Thread: Inserting 'large' amounts of data

Inserting 'large' amounts of data

From
Mario Splivalo
Date:
I have a web application which allows users to upload a lot of phone
numbers. I need to store those numbers to a database. Usualy, one would
upload around 70k-100k of records, totaling around 2 MB in size.

I'm using tomcat as an application server, and JDBC to connect to pg8.3
database.

I will have around 20-50 concurent users in peek hours, and even that is
quite overestimated.

I could create the temporary file on the filesystem where database
cluster is located and then execute COPY mytable FROM
'/tmp/upload-data/uuidofsomesort.csv' WITH CSV', but the 'problem' is
that database server and tomcat reside on different physical machines.

What would one recommend as the best way to insert those data?

    Mario

Re: Inserting 'large' amounts of data

From
John R Pierce
Date:
Mario Splivalo wrote:
> I have a web application which allows users to upload a lot of phone
> numbers. I need to store those numbers to a database. Usualy, one would
> upload around 70k-100k of records, totaling around 2 MB in size.
>
> ...
> t would one recommend as the best way to insert those data?
>


I believe you can use org.postgresql.copy.CopyIn() ...  there are
variants that use a writeToCopy() call to send the data, or a
java.io.InputStream, or a java.io.Reader ...

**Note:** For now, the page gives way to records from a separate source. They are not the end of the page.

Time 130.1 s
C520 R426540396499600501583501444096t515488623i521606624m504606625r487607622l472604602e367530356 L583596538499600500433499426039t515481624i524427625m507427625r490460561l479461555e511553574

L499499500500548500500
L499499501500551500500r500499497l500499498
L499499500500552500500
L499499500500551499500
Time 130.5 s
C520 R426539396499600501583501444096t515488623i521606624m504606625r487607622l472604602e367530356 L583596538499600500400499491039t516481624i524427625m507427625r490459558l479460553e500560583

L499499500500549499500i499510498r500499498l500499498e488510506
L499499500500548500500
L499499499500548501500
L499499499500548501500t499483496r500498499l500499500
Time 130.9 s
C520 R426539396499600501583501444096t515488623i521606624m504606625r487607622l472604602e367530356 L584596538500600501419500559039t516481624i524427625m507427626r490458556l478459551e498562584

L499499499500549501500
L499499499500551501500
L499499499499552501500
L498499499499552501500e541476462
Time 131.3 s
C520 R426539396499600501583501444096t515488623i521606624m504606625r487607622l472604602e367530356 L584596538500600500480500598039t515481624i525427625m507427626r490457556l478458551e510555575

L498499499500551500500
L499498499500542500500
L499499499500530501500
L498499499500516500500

Re: Inserting 'large' amounts of data

From
Maciek Sakrejda
Date:
Right. As of the 8.4 release, you have a jdbc API to the postgresql
COPY functionality. Cast your Connection to a PGConnection and call
.getCopyAPI(). You can then use the CopyManager[1] to copy data in
from your tomcat servlet.

[1] http://jdbc.postgresql.org/documentation/publicapi/org/postgresql/copy/CopyManager.html

--
Maciek Sakrejda | Software Engineer | Truviso
(650) 242-3500 Main
(650) 242-3501 F
msakrejda@truviso.com
www.truviso.com

Re: Inserting 'large' amounts of data

From
dmp
Date:
>
>
>I have a web application which allows users to upload a lot of phone
>numbers. I need to store those numbers to a database. Usualy, one would
>upload around 70k-100k of records, totaling around 2 MB in size.
>
>I'm using tomcat as an application server, and JDBC to connect to pg8.3
>database.
>
>I will have around 20-50 concurent users in peek hours, and even that is
>quite overestimated.
>
>I could create the temporary file on the filesystem where database
>cluster is located and then execute COPY mytable FROM
>'/tmp/upload-data/uuidofsomesort.csv' WITH CSV', but the 'problem' is
>that database server and tomcat reside on different physical machines.
>
>What would one recommend as the best way to insert those data?
>
>    Mario
>
Hello Mario,
If the users already have the data in CSV format why not let them do it
via the
app. server? The connection can be made across machines if setup properly.

http://dandymadeproductions.com/projects/MyJSQLView/docs/javadocs/index.html
CSVDataImportThread.java

This class could be used as a basis, with some work. I have a bug with
data that has
semicolons, could be more robust also, but could be used for a start.

John wrote:

> I believe you can use org.postgresql.copy.CopyIn() ...  there are
> variants that use a writeToCopy() call to send the data, or a
> java.io.InputStream, or a java.io.Reader ...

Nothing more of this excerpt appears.